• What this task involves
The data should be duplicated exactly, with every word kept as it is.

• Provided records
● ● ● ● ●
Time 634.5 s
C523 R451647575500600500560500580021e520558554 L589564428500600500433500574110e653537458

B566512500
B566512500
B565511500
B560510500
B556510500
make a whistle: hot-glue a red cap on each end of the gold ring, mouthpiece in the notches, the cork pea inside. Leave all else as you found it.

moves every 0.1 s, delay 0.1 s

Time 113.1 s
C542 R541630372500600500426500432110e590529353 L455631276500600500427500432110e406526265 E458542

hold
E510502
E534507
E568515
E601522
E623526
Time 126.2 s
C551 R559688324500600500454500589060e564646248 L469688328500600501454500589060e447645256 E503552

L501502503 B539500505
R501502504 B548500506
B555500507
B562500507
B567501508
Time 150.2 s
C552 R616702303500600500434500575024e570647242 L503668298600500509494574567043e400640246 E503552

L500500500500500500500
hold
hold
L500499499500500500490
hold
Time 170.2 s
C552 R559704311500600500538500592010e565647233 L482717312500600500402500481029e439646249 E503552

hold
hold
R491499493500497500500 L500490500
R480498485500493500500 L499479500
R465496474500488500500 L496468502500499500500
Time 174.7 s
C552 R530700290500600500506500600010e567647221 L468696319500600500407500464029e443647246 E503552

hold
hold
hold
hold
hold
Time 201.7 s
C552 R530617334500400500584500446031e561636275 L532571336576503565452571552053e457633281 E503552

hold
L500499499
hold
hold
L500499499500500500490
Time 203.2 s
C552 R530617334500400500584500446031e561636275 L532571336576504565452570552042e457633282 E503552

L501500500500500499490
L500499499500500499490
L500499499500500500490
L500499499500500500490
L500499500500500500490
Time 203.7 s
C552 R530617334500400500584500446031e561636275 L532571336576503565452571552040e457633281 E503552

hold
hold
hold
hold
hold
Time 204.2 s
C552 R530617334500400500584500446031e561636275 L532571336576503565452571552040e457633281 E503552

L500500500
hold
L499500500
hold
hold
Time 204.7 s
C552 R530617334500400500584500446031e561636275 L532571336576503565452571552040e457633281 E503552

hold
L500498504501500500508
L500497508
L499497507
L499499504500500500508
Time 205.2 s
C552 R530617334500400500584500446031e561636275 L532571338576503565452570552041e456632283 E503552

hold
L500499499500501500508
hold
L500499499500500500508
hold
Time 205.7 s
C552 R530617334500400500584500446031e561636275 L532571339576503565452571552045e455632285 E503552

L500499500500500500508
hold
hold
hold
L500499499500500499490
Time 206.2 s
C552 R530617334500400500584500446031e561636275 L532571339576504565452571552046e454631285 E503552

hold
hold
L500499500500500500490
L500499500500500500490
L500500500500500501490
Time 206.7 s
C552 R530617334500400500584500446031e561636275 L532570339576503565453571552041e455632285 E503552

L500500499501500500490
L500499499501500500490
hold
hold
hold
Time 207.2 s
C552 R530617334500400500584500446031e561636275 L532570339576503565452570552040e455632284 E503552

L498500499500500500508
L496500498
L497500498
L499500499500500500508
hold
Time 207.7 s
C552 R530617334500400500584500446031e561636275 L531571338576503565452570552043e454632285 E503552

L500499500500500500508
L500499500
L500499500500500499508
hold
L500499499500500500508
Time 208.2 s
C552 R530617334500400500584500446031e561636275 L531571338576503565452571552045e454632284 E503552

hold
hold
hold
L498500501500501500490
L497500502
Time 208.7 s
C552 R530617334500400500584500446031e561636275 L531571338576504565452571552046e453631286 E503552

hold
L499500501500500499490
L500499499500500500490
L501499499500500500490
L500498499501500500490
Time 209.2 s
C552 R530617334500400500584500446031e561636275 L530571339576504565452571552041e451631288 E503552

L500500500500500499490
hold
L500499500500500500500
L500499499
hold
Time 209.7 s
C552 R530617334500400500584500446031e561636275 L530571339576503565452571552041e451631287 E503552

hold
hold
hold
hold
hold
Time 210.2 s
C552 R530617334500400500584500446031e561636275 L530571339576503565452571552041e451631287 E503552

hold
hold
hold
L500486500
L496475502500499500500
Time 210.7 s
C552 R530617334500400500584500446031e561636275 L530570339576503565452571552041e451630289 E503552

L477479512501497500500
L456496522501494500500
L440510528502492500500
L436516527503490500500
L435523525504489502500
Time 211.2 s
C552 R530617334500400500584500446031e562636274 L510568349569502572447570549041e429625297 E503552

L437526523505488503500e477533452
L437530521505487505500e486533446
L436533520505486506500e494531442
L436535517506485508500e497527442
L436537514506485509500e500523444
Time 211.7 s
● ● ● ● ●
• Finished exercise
Time 634.5 s
C523 R451647575500600500560500580021e520558554 L589564428500600500433500574110e653537458

B566512500
B566512500
B565511500
B560510500
B556510500
make a whistle: hot-glue a red cap on each end of the gold ring, mouthpiece in the notches, the cork pea inside. Leave all else as you found it.

moves every 0.1 s, delay 0.1 s

Time 113.1 s
C542 R541630372500600500426500432110e590529353 L455631276500600500427500432110e406526265 E458542

hold
E510502
E534507
E568515
E601522
E623526
Time 126.2 s
C551 R559688324500600500454500589060e564646248 L469688328500600501454500589060e447645256 E503552

L501502503 B539500505
R501502504 B548500506
B555500507
B562500507
B567501508
Time 150.2 s
C552 R616702303500600500434500575024e570647242 L503668298600500509494574567043e400640246 E503552

L500500500500500500500
hold
hold
L500499499500500500490
hold
Time 170.2 s
C552 R559704311500600500538500592010e565647233 L482717312500600500402500481029e439646249 E503552

hold
hold
R491499493500497500500 L500490500
R480498485500493500500 L499479500
R465496474500488500500 L496468502500499500500
Time 174.7 s
C552 R530700290500600500506500600010e567647221 L468696319500600500407500464029e443647246 E503552

hold
hold
hold
hold
hold
Time 201.7 s
C552 R530617334500400500584500446031e561636275 L532571336576503565452571552053e457633281 E503552

hold
L500499499
hold
hold
L500499499500500500490
Time 203.2 s
C552 R530617334500400500584500446031e561636275 L532571336576504565452570552042e457633282 E503552

L501500500500500499490
L500499499500500499490
L500499499500500500490
L500499499500500500490
L500499500500500500490
Time 203.7 s
C552 R530617334500400500584500446031e561636275 L532571336576503565452571552040e457633281 E503552

hold
hold
hold
hold
hold
Time 204.2 s
C552 R530617334500400500584500446031e561636275 L532571336576503565452571552040e457633281 E503552

L500500500
hold
L499500500
hold
hold
Time 204.7 s
C552 R530617334500400500584500446031e561636275 L532571336576503565452571552040e457633281 E503552

hold
L500498504501500500508
L500497508
L499497507
L499499504500500500508
Time 205.2 s
C552 R530617334500400500584500446031e561636275 L532571338576503565452570552041e456632283 E503552

hold
L500499499500501500508
hold
L500499499500500500508
hold
Time 205.7 s
C552 R530617334500400500584500446031e561636275 L532571339576503565452571552045e455632285 E503552

L500499500500500500508
hold
hold
hold
L500499499500500499490
Time 206.2 s
C552 R530617334500400500584500446031e561636275 L532571339576504565452571552046e454631285 E503552

hold
hold
L500499500500500500490
L500499500500500500490
L500500500500500501490
Time 206.7 s
C552 R530617334500400500584500446031e561636275 L532570339576503565453571552041e455632285 E503552

L500500499501500500490
L500499499501500500490
hold
hold
hold
Time 207.2 s
C552 R530617334500400500584500446031e561636275 L532570339576503565452570552040e455632284 E503552

L498500499500500500508
L496500498
L497500498
L499500499500500500508
hold
Time 207.7 s
C552 R530617334500400500584500446031e561636275 L531571338576503565452570552043e454632285 E503552

L500499500500500500508
L500499500
L500499500500500499508
hold
L500499499500500500508
Time 208.2 s
C552 R530617334500400500584500446031e561636275 L531571338576503565452571552045e454632284 E503552

hold
hold
hold
L498500501500501500490
L497500502
Time 208.7 s
C552 R530617334500400500584500446031e561636275 L531571338576504565452571552046e453631286 E503552

hold
L499500501500500499490
L500499499500500500490
L501499499500500500490
L500498499501500500490
Time 209.2 s
C552 R530617334500400500584500446031e561636275 L530571339576504565452571552041e451631288 E503552

L500500500500500499490
hold
L500499500500500500500
L500499499
hold
Time 209.7 s
C552 R530617334500400500584500446031e561636275 L530571339576503565452571552041e451631287 E503552

hold
hold
hold
hold
hold
Time 210.2 s
C552 R530617334500400500584500446031e561636275 L530571339576503565452571552041e451631287 E503552

hold
hold
hold
L500486500
L496475502500499500500
Time 210.7 s
C552 R530617334500400500584500446031e561636275 L530570339576503565452571552041e451630289 E503552

L477479512501497500500
L456496522501494500500
L440510528502492500500
L436516527503490500500
L435523525504489502500
Time 211.2 s
C552 R530617334500400500584500446031e562636274 L510568349569502572447570549041e429625297 E503552

L437526523505488503500e477533452
L437530521505487505500e486533446
L436533520505486506500e494531442
L436535517506485508500e497527442
L436537514506485509500e500523444
Time 211.7 s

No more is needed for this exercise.